Anti-psychosis drugs and Lewy Body dementia don’t mix well together. Mama was fortunate that she was able to stay on SeroquelXR as long as she was, and for that I am thankful. But we reached a point where we had to choose between mood and hallucinations/delusions.
I chose to help Mama with her mood. I knew I could handle hallucinations and delusions (although, in reality, what I thought I could handle still turned out to be surprising and perplexing, causing me to have to scramble to try to adjust with honesty and integrity even when things got way out of my comfort zone), but I could not handle Mama’s mood swings with these diseases.
So we (the hospitalist and I) went with Depakote Sprinkles (100 mg, 3 times a day – I could mix it with foods and drinks and make it easier for Mama to take) with the hospitalist telling me that Mama’s hallucinations and delusions would come back.
They did, but they were not particularly scary for Mama (I think because I was there), but they often threw me for a loop initially. I’m probably the least spontaneous person on the planet, so adjusting to these was particularly hard for me, but eventually, I got better at dealing with them and easing Mama’s mind.

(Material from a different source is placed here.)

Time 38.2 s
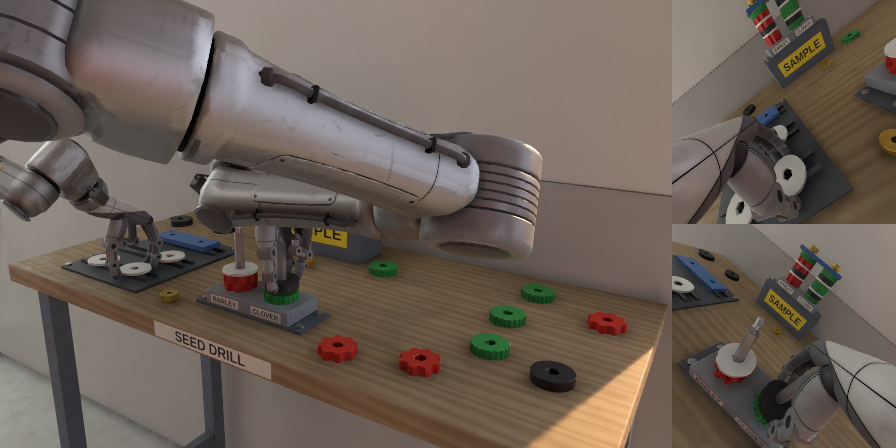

A new normal for both of us.
These medications that Mama was on are not the only ones used to treat the symptoms of dementias and Azheimer’s Disease, but they are the most common in the mid-to-late stages.

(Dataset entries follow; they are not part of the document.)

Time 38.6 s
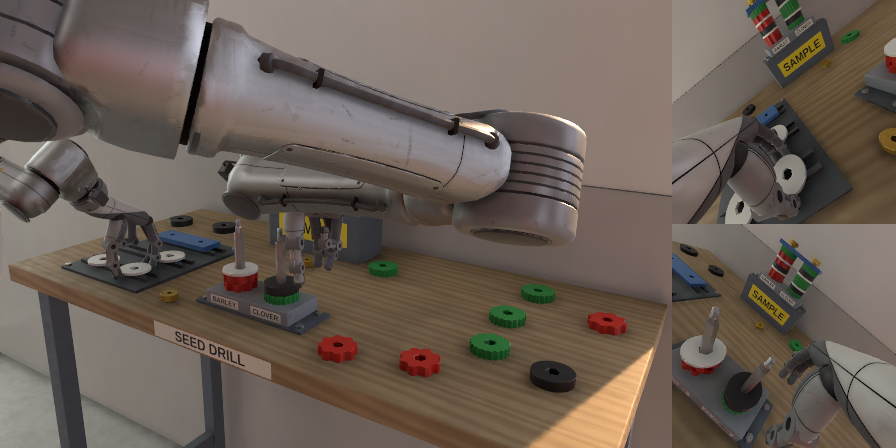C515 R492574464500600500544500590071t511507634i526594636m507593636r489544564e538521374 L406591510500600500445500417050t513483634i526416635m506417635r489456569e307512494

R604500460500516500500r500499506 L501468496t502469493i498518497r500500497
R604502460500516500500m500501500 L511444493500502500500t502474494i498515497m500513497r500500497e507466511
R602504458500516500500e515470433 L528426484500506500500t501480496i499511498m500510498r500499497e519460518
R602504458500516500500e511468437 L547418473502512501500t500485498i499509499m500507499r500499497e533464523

In the early stages, Aricept is commonly prescribed. From everything I have read and heard, it’s efficacy is limited. I believe that this is because by the time most people are diagnosed with dementias and Alzheimer’s Disease, they are already beyond the early stages of the diseases.
I would caution all of us as caregivers to make sure our loved ones are not over-medicated. Many of the anti-psychotics and anti-anxiety drugs can anesthetize our loved ones to an almost-coma-like state, which is not what we or they want or need.
We are their advocates. We are the only people who can fight for our loved ones medically. We have a responsibility to make sure our loved ones suffering from dementias and Alzheimer’s Disease have the best quality of life they can have for as long as they can have it. This is our obligation to them.
So unless anti-anxiety drugs are absolutely necessary and unless morphine and its derivatives and cousins are absolutely necessary, please don’t give them. They deprive our loved ones and they deprive us of quality time in the face of these terminal diseases. Nobody wants that.
There are medications that I haven’t talked about in this post. If you want to know about any medications that your loved ones may be taking, please comment here or email me at email@example.com. I’ve researched many, if not all, the medications used to deal with the symptoms of these diseases, so I’ll be happy to help you with any questions you may have.
I identified with this post in a way that I can’t really put into words, but I know two things specifically echoed my own experiences.
One was how our loved ones seem to become invisible as they lose their ability to recognize, communicate, and respond in tangible ways with most people. Touch, as the author points out, is huge. Hugs, kisses, putting my arms around her shoulders, and holding her hands a lot were how my mom and I stayed connected, more so after the dementias and Alzheimer’s Disease, than before.
And the other is one that has long been a principle for me. Quantity (of life) doesn’t matter if there is no quality. It’s why I’ve had a no-extraordinatry-measures living will and DNR since I was in my early 20’s and why Mama did the same for herself after Daddy died.
Medicine can give us time, but it will never be able to give you the intangibles of “good,” “healthy,” “sound,” or “well.”